According to Savills Tech Cities, a research done by a London-based real-estate firm, Savills — New York and Chinese tech cities have emerged out to become the premier tech hubs globally, when it comes to living and working for the aspiring audience. However, as per their latest report, European cities are not behind and they contributing vigorously in the global tech sector.
The report was based on research grouped into six categories including business environment, tech environment, city buzz & wellness, talent pool, real estate costs, and mobility. Each category is weighted to reflect its importance to the tech sector. So let’s take a look at the top 8 tech cities from the EU region for 2019.
Performing especially well on our ‘buzz and wellness’ and mobility costs, the UK capital remains the dominant tech hub in Europe, with three times more VC investment recorded in 2018 than the nearest European rival for VC investment, Paris.
Amsterdam is hot on its heels, rivalling London’s position as the global gateway to Europe. This vibrant global hub benefits from a skilled, English-speaking workforce and scores well across all categories. At the same time, the expansion and cost of co-working spaces are much of value in Amsterdam, then compared to the tech hubs of US including San Francisco.
Stockholm is one of the leading tech cities in the world. With leading tech brand names like Skype, Spotify, and others, the city has been receiving considerable attention lately. Moreover, Stockholm is home to around 120 health tech firms with some truly exciting health tech developments. According to Insead’s 2018 Global Cities Talent Competitiveness Index, Stockholm is the world’s second best city for attracting global talent.

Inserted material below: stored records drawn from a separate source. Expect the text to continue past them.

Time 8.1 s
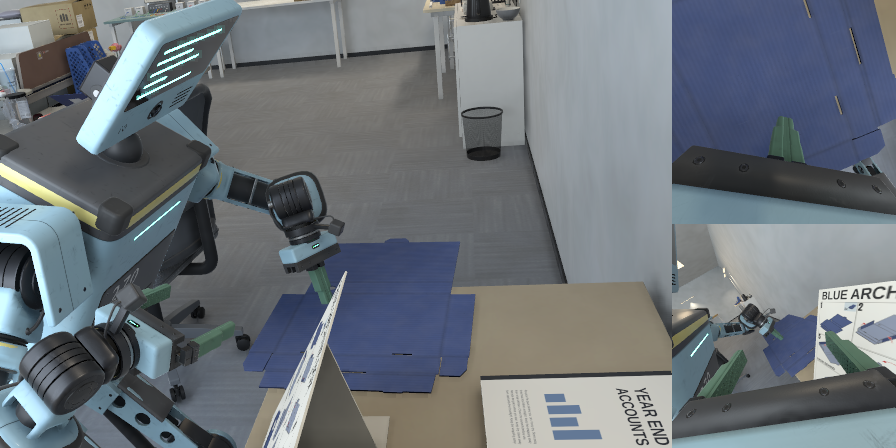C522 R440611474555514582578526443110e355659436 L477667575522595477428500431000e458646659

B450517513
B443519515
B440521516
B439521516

Copenhagen, is one among the world’s most cycle-friendly. Their compact size allows residents shorter commutes, easier access to amenities and a better work/life balance. There are approximately more than 400 tech companies in Denmark that run the gamut of technologies, from analytics and big data to gaming, cloud, fintech and apps.
When it comes to European cities with a proven history of startup, Paris may lag behind London and Berlin. But it’s not going to stay the same as the city is maturing into an impressive startup ecosystem, attracting foreign talent and funding. Moreover, France is striving hard to turn itself into a “start-up nation”, forcing through reforms to labour laws which are likely to lure tech companies.
Lots and lots of young creative entrepreneurs are flocking to the German capital to be a part of this healthy growing ecosystem. In fact, companies, such as Penta, Swiss Bank and Samsung Next Europe have realised the great potential and are relocating to Berlin in preparation for the upcoming changes within the EU. The Berlin startup ecosystem is all about vibrant and creative culture, a diverse pool of talent and expertise, as well as attractive funding programmes.
In recent years, Dublin is firmly establishing itself as one of the tech capitals of Europe and the world. According to a report by renowned global real estate services provider Savills, Dublin has made into the elite tech city list, ranking it in 12th place on a list of the top 22 cities for tech around the world.
Just like Copenhagen, Barcelona is also among the world’s most cycle-friendly. Also, Barcelona ($250 per week) offer relatively affordable rental accommodation. With more than 1200 startups, Barcelona is a buzzing startup hub and one of Europe’s prominent tech hotspots. This city is the fifth hottest startup hub in Europe after London, Berlin, Paris and Amsterdam. Notably, a well-planned startup can be established in Barcelona, thanks to the city’s thriving entrepreneurship, access to international sources of investments including venture capita, incubators, accelerator and much more.